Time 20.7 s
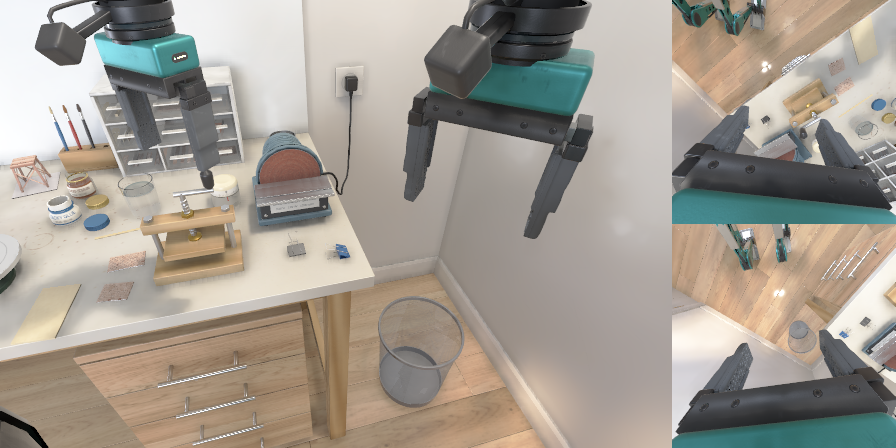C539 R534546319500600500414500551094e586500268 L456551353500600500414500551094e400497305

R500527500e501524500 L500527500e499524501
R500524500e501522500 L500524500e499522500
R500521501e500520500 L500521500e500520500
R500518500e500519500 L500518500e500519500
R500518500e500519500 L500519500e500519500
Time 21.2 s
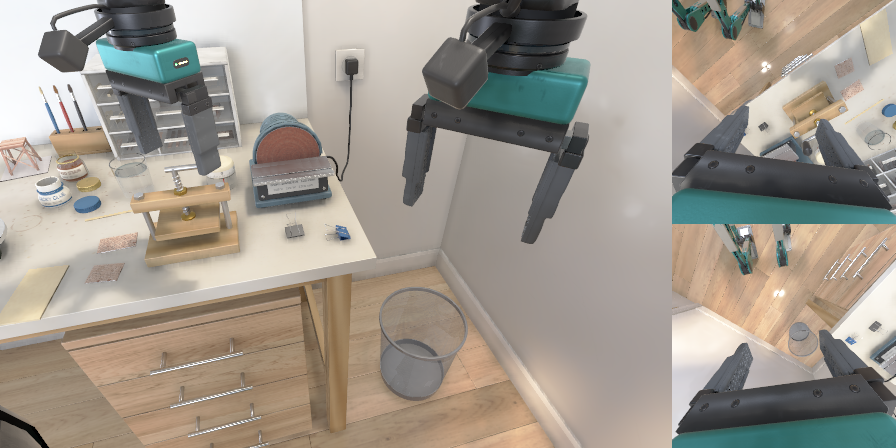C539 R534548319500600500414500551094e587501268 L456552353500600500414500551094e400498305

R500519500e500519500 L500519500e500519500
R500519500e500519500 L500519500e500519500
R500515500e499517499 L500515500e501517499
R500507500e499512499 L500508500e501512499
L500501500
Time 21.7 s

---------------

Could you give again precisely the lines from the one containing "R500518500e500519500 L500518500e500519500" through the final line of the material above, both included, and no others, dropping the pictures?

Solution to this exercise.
R500518500e500519500 L500518500e500519500
R500518500e500519500 L500519500e500519500
Time 21.2 s
C539 R534548319500600500414500551094e587501268 L456552353500600500414500551094e400498305

R500519500e500519500 L500519500e500519500
R500519500e500519500 L500519500e500519500
R500515500e499517499 L500515500e501517499
R500507500e499512499 L500508500e501512499
L500501500
Time 21.7 s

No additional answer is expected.